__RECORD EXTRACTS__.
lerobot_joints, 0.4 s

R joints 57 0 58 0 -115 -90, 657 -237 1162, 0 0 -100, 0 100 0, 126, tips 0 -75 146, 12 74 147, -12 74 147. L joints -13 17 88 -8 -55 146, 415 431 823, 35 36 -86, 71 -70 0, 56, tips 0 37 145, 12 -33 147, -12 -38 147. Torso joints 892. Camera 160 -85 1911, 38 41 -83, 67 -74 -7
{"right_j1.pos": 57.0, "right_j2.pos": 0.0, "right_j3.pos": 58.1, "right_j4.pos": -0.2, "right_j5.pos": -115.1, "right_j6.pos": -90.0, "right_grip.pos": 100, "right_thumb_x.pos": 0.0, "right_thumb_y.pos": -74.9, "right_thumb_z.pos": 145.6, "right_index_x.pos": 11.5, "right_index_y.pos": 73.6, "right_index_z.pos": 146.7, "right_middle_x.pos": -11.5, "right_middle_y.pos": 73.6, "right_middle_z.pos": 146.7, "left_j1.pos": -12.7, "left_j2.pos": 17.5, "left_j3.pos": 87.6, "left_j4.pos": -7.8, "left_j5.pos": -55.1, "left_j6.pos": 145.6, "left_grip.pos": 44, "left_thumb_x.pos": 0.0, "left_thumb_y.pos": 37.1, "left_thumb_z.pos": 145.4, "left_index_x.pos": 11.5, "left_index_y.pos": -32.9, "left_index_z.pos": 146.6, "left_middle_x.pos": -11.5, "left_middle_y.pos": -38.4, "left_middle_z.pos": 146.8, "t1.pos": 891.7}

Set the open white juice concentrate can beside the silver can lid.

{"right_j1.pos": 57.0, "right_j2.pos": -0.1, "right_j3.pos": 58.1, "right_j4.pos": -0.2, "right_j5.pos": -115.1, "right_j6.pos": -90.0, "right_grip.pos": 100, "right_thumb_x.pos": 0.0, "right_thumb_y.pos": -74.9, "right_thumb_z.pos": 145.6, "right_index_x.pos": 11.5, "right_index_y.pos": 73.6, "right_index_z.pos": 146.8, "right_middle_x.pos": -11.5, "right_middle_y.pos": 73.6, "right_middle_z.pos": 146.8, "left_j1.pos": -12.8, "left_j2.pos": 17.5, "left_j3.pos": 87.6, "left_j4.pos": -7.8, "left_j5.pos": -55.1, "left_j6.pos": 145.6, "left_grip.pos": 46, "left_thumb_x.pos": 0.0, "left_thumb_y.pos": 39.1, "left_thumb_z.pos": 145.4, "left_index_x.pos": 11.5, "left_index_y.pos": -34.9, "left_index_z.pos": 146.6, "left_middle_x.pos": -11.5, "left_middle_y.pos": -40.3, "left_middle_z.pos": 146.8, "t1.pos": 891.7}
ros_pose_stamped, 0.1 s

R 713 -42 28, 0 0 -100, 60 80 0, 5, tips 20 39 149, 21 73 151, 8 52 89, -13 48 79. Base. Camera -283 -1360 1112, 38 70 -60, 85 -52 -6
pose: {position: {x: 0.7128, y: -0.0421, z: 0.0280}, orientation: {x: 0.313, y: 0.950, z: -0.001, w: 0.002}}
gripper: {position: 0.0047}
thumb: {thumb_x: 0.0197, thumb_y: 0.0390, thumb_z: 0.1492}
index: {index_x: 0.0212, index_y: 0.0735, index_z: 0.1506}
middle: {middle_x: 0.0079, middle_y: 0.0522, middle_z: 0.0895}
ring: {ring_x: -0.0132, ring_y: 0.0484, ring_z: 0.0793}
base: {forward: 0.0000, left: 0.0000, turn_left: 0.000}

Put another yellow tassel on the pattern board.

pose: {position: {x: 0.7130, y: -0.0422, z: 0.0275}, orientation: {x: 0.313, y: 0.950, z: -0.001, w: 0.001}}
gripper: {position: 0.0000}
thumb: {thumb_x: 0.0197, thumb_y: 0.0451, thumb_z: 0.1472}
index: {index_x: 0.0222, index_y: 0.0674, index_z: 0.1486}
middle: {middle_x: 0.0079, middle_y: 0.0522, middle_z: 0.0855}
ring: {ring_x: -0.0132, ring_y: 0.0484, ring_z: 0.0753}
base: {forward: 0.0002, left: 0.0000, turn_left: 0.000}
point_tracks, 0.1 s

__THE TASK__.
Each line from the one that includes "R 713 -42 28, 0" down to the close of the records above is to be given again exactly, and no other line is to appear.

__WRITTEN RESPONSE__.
R 713 -42 28, 0 0 -100, 60 80 0, 5, tips 20 39 149, 21 73 151, 8 52 89, -13 48 79. Base. Camera -283 -1360 1112, 38 70 -60, 85 -52 -6
pose: {position: {x: 0.7128, y: -0.0421, z: 0.0280}, orientation: {x: 0.313, y: 0.950, z: -0.001, w: 0.002}}
gripper: {position: 0.0047}
thumb: {thumb_x: 0.0197, thumb_y: 0.0390, thumb_z: 0.1492}
index: {index_x: 0.0212, index_y: 0.0735, index_z: 0.1506}
middle: {middle_x: 0.0079, middle_y: 0.0522, middle_z: 0.0895}
ring: {ring_x: -0.0132, ring_y: 0.0484, ring_z: 0.0793}
base: {forward: 0.0000, left: 0.0000, turn_left: 0.000}

Put another yellow tassel on the pattern board.

pose: {position: {x: 0.7130, y: -0.0422, z: 0.0275}, orientation: {x: 0.313, y: 0.950, z: -0.001, w: 0.001}}
gripper: {position: 0.0000}
thumb: {thumb_x: 0.0197, thumb_y: 0.0451, thumb_z: 0.1472}
index: {index_x: 0.0222, index_y: 0.0674, index_z: 0.1486}
middle: {middle_x: 0.0079, middle_y: 0.0522, middle_z: 0.0855}
ring: {ring_x: -0.0132, ring_y: 0.0484, ring_z: 0.0753}
base: {forward: 0.0002, left: 0.0000, turn_left: 0.000}
point_tracks, 0.1 s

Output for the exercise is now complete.